Over the last few years the NAIC has established its expectations for insurance companies to maintain a risk management framework and conduct an Own Risk and Solvency Assessment (ORSA), including the filing of an ORSA Summary Report with state regulators. In 2012, the NAIC issued a Guidance Manual to provide insurers guidance with respect to reporting on ORSA, and later the NAIC adopted an ORSA Model Act. In 2012 and 2013 the NAIC conducted two separate feedback pilot projects and provided feedback and observations in a memo to the industry. As a result of the feedback pilot projects, the Guidance Manual was updated in 2013 and 2014. Currently, the NAIC is drafting guidance for state insurance department financial examiners and analysts on utilizing the results of an insurer’s ORSA in conducting risk focused examinations and annual or quarterly financial analysis.

The Model Act states that ORSA will be effective on January 1, 2015 for individual insurance companies with total direct written and unaffiliated assumed premium of $500 million or more and for insurance groups with total direct written and unaffiliated assumed premium of $1 billion or more. Most companies and groups that meet these premium thresholds are actively involved in implementing the ORSA requirements in preparation for filing ORSA Summary Reports with state regulators during 2015.

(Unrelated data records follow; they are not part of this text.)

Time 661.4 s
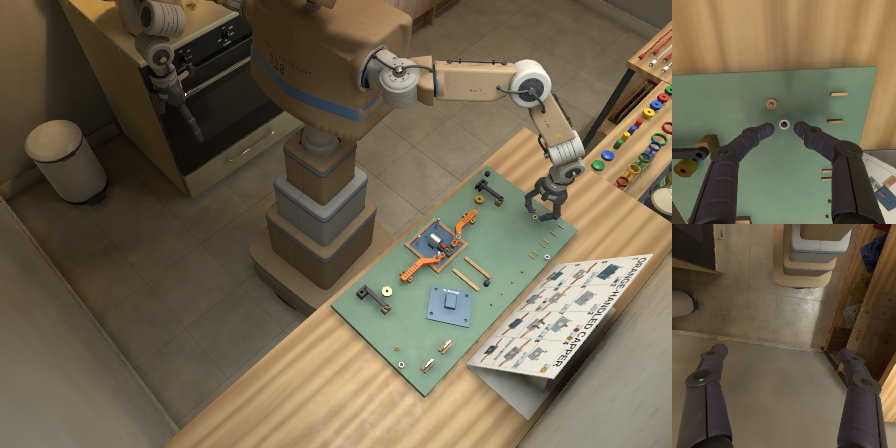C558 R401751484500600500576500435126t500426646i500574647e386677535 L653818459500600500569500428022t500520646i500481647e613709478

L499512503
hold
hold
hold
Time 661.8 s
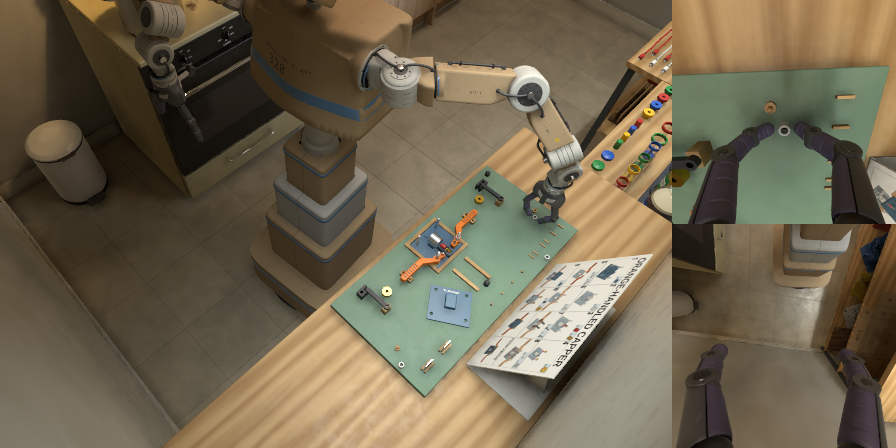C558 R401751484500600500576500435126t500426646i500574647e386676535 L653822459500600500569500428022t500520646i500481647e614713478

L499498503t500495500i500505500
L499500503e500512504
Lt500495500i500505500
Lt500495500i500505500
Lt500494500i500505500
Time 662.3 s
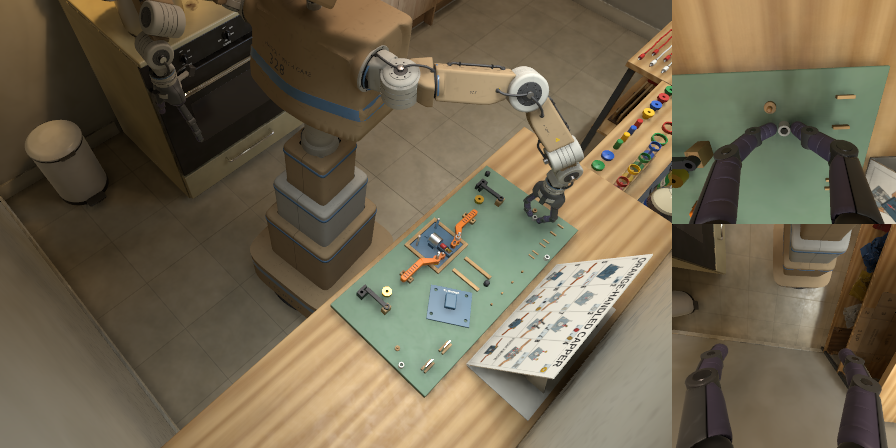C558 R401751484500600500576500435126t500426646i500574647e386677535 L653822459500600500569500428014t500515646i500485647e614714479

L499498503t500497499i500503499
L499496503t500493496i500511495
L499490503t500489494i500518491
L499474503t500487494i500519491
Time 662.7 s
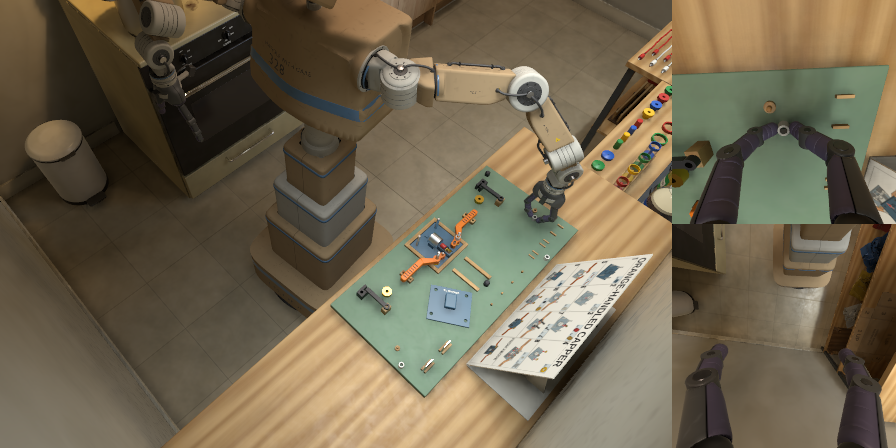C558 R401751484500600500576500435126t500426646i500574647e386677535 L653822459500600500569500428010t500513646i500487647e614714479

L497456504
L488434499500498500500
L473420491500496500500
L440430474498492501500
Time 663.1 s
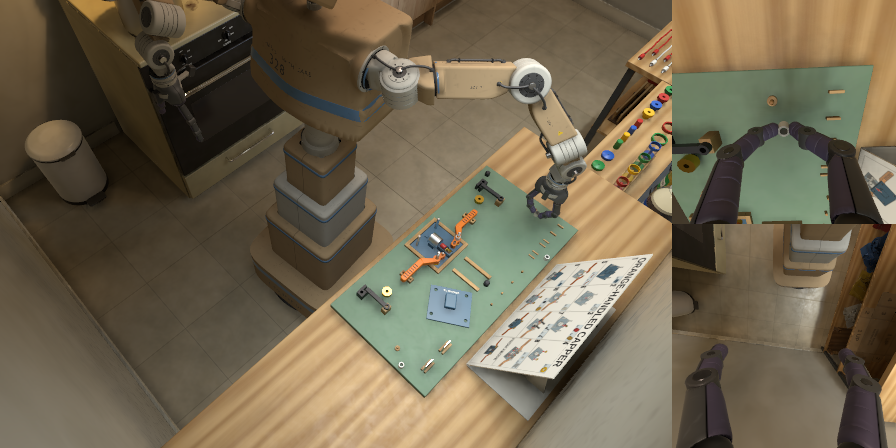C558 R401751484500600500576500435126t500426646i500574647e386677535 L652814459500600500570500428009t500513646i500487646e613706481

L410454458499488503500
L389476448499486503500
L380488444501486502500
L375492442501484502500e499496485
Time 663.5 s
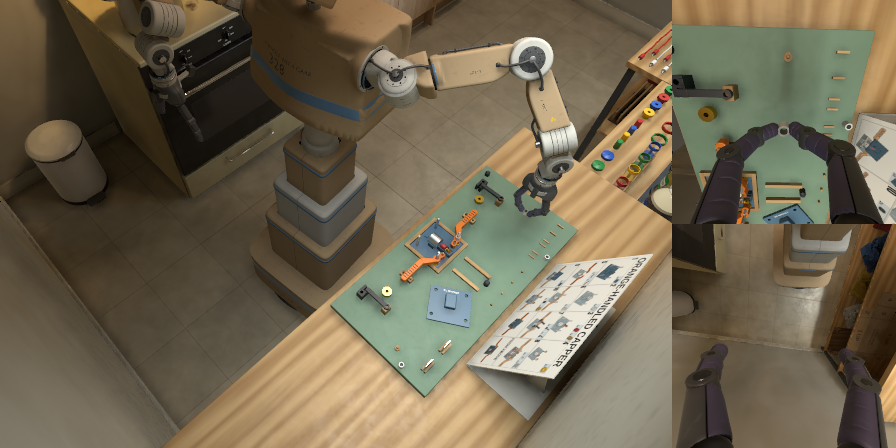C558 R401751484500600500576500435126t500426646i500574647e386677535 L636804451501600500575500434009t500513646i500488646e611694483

Why should exempt companies be concerned about these ORSA regulatory requirements?

The following list summarizes just a few of the reasons why we believe companies that may be exempt from ORSA filing requirements should closely monitor ORSA developments and evaluate the state of their risk management practices.

  • Enterprise risk management (ERM) and ORSA have become industry best practices.
  • Rating agencies will take note of the strength of a company’s ERM practices and capital adequacy analysis.
  • State regulators will evaluate a company’s ERM and solvency assessment during the course of their ongoing surveillance, including financial examinations and annual or quarterly financial analysis.
  • Certain states may require that companies adopt ERM practices, regardless of size.
  • Risk identification and risk mitigation strategies will influence strategic planning and could provide a competitive advantage.

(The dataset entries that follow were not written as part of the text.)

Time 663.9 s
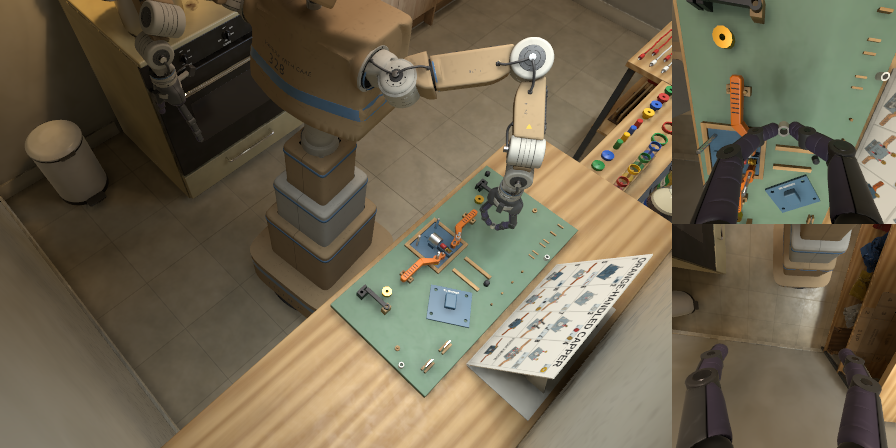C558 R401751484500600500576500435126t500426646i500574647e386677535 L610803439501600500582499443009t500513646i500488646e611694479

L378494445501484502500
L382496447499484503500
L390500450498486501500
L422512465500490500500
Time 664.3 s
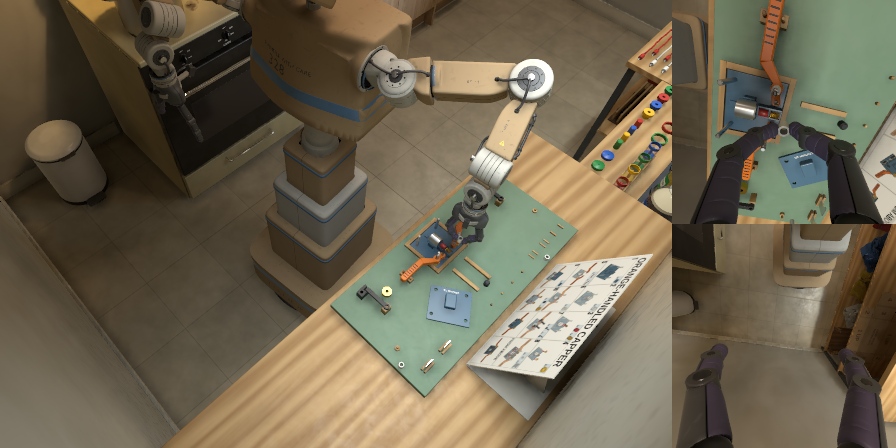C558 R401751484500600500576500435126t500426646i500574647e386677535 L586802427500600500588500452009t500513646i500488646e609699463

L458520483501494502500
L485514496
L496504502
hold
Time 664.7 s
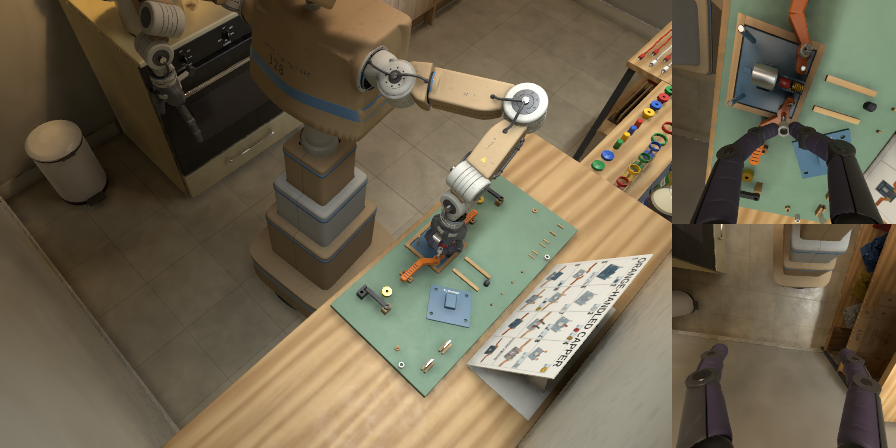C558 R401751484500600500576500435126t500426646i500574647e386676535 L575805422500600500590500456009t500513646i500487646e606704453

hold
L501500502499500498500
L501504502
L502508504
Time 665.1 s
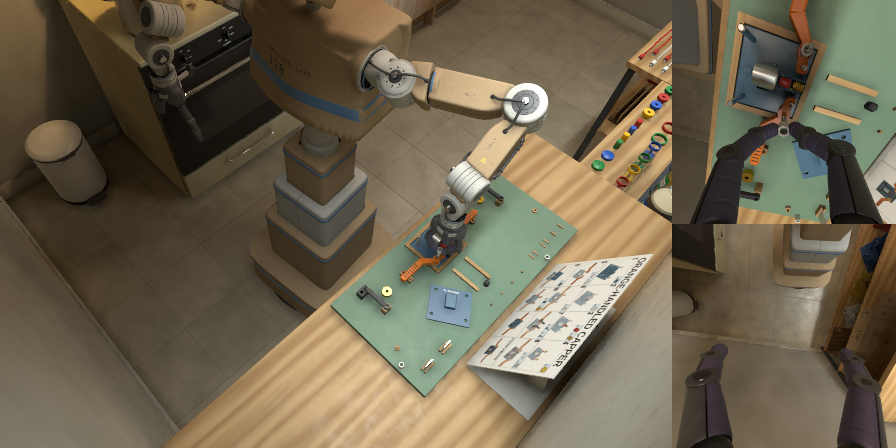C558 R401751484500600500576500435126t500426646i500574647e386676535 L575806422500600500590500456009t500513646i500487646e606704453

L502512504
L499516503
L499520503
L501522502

Risk management, as a general concept, is fundamental to the operations of any insurance company. Boards and top management at many exempt companies will be proactive and take it upon themselves to take risk management to the next level and embrace ERM and ORSA as industry best practices. In doing so, we expect that many companies will quickly come to realize the benefits of formalizing and institutionalizing an ERM framework. As part of an ERM framework, the development and monitoring of risk appetite and limits should allow companies to more quickly respond to risks that could adversely affect a company’s near term capital position.

Rating agencies make an assessment of a company’s ERM practices. A.M. Best for example, has indicated that its rating methodology takes into consideration a company’s risk management capabilities in determining the Best’s Capital Adequacy Ratio capital requirement for each rated insurer. Companies with strong ERM and ORSA processes may be allowed to maintain lower BCAR levels relative to peer companies with similar ratings but less effective ERM and ORSA.

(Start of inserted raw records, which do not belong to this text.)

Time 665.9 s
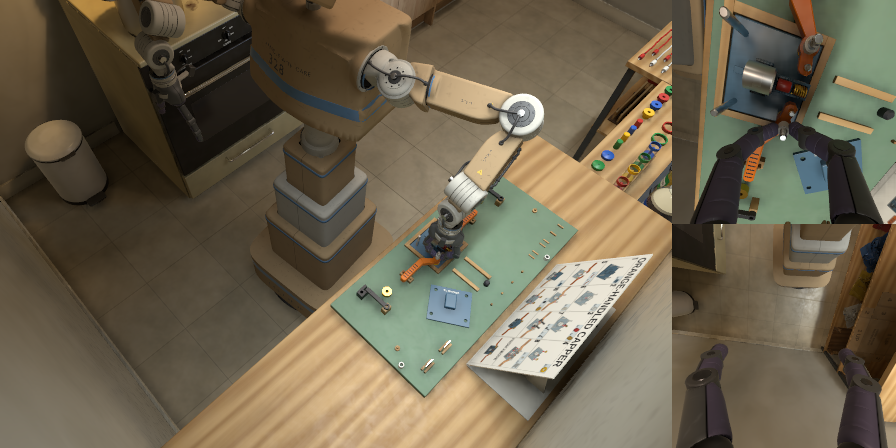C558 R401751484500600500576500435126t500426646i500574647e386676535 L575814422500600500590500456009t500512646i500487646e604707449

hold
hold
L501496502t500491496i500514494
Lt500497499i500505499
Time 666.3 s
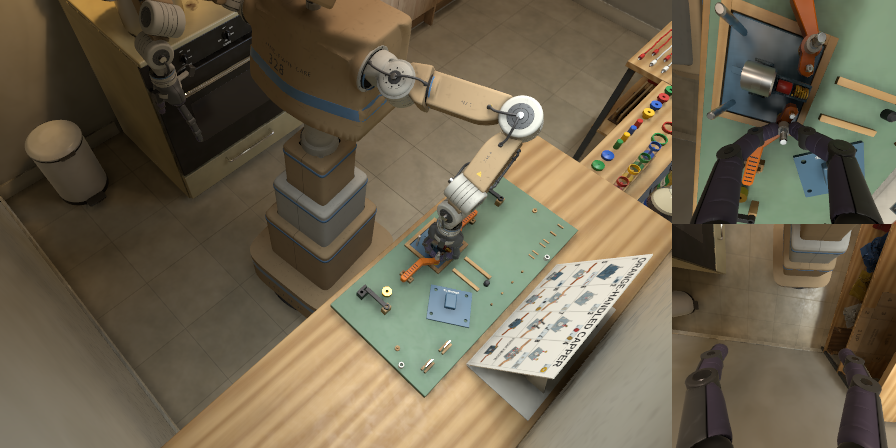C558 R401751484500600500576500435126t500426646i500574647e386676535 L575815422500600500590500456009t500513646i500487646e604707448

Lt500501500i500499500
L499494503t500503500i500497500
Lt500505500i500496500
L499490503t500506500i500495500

Strong ERM and ORSA processes can favorably influence a company’s relationship with its state regulators. In recent years state regulators have begun to focus on a prospective view of a company’s solvency risk and capital adequacy. Forward-looking companies that can demonstrate strong ERM and ORSA processes, including the identification of critical risks (both current and emerging risks) and the assessment of the impact of such risks on projected capital (under both normal and stressed scenarios) are more likely to have a constructive relationship with regulators. In addition, evaluation of ERM and ORSA will soon become a routine part of risk focused financial examinations as well as continuous annual and quarterly financial analysis. As previously mentioned, the NAIC is currently drafting guidance for state insurance department financial examiners and analysts on utilizing the results of an insurer’s ORSA. The NAIC Guidance Manual explicitly indicates that an examiner’s or analyst’s understanding of a company’s ORSA and the appropriateness of a company’s ERM framework may influence the timing, scope and depth of examination and analysis procedures. We believe that companies that are able to provide strong evidence of ERM and documentation of ORSA results will be in a position to influence the efficiency of the examination.

Certain states may enact regulation requiring insurers to maintain an ERM framework and to conduct an ORSA. For example, New York State Regulation 203 is effective in 2014 and requires all New York domestic insurers to adopt a formal ERM function, including written risk policies, a process of risk identification and risk measurement supported by adequate documentation, scenario analysis and stress testing. Other states may follow New York’s lead.

For companies of all sizes, risk identification and related risk mitigation strategies are typically incorporated into strategic planning, either explicitly or implicitly. The more sophisticated companies will be raising the bar as ERM and ORSA continue evolving. We believe that almost all insurance companies, regardless of size, will eventually feel the competitive pressure and come to understand that ERM and ORSA are best practices that can make a difference in a company’s strategic, operational and financial success.